There’s nothing you can do. Feel for your poor, thirsty battery. Feel for that teacher who won’t get her letters in time. Nooo!
4. If you have just been teaching writing class in the YCC office, the students who have stayed after class to type up their life story articles (we should– hooray!– be ready to start publishing them this week, by the way) will have been JUUUST about to save the three paragraphs they’ve painstakingly written when– POP!– the entire room goes dark.
“Nooo!” you scream, echoing the goats frolicking outside on the rock pile. “Nooo!!!”
And this is the moment when you realize something: it is not you, but those YCC students have had to re-type their articles not two but THREE different times already who should be screaming and cursing like tipsy goats– but they’re not.
First, these dear young people should be screaming because of the debacle where they all typed onto one computer and then we realized that the USB drive on that one was broken and there was no internet access on it. This meant that the students’ documents were just stuck, jailed, trapped on that machine forever– and the kids needed to start typing again, from scratch, on another machine.

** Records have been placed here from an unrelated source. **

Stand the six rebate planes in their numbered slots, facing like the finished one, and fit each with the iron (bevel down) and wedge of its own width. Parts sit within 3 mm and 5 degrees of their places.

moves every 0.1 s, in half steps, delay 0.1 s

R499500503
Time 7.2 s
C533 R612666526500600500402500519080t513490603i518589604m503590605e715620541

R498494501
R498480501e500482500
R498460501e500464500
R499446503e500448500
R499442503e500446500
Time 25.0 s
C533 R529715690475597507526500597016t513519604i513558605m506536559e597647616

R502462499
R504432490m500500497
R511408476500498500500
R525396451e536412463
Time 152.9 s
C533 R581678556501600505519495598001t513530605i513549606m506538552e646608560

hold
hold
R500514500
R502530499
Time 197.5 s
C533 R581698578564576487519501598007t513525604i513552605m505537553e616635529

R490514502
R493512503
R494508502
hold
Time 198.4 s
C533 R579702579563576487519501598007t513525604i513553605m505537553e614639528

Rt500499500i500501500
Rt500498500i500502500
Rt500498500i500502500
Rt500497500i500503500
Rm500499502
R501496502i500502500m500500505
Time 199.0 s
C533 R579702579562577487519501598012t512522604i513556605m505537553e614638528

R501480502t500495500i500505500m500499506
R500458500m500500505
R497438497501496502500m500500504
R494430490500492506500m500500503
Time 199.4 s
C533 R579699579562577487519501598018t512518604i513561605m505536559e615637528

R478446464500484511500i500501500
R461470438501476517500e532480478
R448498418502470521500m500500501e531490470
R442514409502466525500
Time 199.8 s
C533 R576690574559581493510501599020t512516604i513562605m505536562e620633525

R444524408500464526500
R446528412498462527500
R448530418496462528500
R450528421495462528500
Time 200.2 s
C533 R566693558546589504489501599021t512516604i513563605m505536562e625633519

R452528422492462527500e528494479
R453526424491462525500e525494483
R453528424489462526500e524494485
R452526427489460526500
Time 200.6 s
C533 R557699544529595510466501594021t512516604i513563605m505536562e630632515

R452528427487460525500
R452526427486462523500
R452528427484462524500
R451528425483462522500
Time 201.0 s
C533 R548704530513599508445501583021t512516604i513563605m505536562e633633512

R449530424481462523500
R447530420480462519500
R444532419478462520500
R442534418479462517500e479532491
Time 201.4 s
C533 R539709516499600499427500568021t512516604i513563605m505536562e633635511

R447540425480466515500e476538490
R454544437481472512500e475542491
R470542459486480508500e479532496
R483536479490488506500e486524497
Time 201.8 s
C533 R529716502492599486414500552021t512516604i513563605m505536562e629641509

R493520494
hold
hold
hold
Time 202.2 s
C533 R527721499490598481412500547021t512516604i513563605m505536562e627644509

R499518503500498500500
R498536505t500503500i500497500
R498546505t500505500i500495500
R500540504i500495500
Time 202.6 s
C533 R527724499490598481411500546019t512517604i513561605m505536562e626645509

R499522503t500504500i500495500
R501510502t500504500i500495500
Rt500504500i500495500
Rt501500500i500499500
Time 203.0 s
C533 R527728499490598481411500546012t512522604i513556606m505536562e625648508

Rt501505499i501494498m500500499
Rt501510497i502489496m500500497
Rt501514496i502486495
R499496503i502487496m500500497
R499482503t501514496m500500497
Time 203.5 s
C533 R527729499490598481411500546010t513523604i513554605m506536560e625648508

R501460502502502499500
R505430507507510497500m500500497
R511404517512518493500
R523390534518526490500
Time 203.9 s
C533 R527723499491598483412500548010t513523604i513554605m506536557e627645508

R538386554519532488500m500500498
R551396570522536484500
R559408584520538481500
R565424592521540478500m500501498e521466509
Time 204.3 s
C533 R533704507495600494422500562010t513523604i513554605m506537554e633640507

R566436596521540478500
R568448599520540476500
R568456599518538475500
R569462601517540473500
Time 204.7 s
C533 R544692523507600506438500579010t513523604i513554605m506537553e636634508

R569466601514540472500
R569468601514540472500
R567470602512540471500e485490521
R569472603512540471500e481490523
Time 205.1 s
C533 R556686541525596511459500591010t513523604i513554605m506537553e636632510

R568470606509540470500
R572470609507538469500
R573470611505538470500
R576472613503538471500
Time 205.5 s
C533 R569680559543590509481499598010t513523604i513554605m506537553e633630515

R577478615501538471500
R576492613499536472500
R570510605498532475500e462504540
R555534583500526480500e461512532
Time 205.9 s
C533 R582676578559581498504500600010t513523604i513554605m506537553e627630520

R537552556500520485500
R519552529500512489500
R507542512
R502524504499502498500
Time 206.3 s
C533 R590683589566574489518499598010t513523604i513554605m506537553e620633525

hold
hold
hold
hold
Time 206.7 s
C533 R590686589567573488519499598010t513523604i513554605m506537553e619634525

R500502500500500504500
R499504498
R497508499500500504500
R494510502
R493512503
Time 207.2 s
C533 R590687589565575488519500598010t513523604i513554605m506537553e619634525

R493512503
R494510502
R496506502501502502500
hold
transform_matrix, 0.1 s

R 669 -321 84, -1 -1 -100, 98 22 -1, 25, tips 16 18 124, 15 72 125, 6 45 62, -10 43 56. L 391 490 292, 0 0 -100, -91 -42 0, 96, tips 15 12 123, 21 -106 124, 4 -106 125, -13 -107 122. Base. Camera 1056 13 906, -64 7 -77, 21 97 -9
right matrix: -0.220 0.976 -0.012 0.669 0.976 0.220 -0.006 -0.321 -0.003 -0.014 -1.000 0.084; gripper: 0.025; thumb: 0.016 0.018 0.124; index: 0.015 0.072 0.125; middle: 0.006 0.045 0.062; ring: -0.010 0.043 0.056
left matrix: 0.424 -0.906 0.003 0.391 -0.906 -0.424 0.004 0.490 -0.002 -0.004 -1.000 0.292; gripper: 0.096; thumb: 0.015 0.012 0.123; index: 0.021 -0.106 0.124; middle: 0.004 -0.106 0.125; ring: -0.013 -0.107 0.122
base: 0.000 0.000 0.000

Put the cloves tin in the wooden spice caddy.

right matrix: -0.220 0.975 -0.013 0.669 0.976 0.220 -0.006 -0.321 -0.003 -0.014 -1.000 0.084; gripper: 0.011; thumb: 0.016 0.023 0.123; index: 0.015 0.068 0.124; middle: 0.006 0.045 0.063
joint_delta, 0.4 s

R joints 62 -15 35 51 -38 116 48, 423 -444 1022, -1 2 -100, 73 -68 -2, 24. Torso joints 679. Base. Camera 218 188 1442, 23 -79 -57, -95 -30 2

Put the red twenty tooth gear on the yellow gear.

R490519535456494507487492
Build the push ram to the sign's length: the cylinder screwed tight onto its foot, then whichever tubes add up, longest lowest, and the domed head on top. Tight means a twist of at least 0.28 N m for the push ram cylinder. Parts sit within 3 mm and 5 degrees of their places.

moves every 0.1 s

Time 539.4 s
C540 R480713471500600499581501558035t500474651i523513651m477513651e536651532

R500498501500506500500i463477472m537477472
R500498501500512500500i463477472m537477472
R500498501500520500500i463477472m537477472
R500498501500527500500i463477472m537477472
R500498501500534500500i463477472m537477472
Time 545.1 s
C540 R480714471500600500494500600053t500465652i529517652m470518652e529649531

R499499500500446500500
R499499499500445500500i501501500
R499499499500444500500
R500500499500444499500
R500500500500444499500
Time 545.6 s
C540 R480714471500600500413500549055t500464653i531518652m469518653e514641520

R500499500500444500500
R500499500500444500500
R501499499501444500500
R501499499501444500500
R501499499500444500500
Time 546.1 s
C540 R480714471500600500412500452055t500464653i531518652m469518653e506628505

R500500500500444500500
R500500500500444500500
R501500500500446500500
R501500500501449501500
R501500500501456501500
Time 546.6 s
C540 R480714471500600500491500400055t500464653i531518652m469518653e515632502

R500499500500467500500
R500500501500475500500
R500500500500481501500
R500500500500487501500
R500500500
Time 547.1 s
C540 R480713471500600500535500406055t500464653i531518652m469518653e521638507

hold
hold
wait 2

Nooo!
But the brave YCC students picked up their notebooks, uncomplaining, and moved to the next machine.
Alas, on the second computer, there was some sort of freakish erasing poltergeist that literally just made complete documents disappear. We never figured it out, but we did figure out that the three full articles typed and saved onto that computer were no longer there the next day. The poltergeist had struck.
Undaunted, uncomplaining, the students shifted their notebooks over, again, to a third computer.
And then we were typing on that trusty and hardy third computer, and had, blessedly, almost finished– when the lights flickered out into the echoing darkness of yet another blackout.
And that was when I started freaking out like a madwoman… but the students did not.
The seven children sighed softly, gathered their belongings, carefully stacked the classroom chairs, flipped the tables on top of one another for easy sweeping, shook my hand, and sweetly said: “We will get it done this week, Madam Lillie. Don’t worry!”
And thus the teacher became the taught.
The class? Calm, Grace, Persistence, and Patience 101.
(Note: Confused about what is shown in the first photo? It is a metal statue from outside Hotel Cisneros, Sogakope, of a man with a boy on his shoulders. Cisneros is right on the Volta River and thus gets a cool breeze, so it’s a delicious place to flee to during blackouts!)
The author, Lillie Marshall, is a 6-foot-tall National Board Certified Teacher of English, fitness fan, and mother of two who has been a public school educator since 2003. She launched Around the World “L” Travel and Life Blog in 2009, and over 4.2 million readers have now visited this site. Lillie also runs TeachingTraveling.com and DrawingsOf.com. Subscribe to her monthly newsletter, and follow @WorldLillie on social media!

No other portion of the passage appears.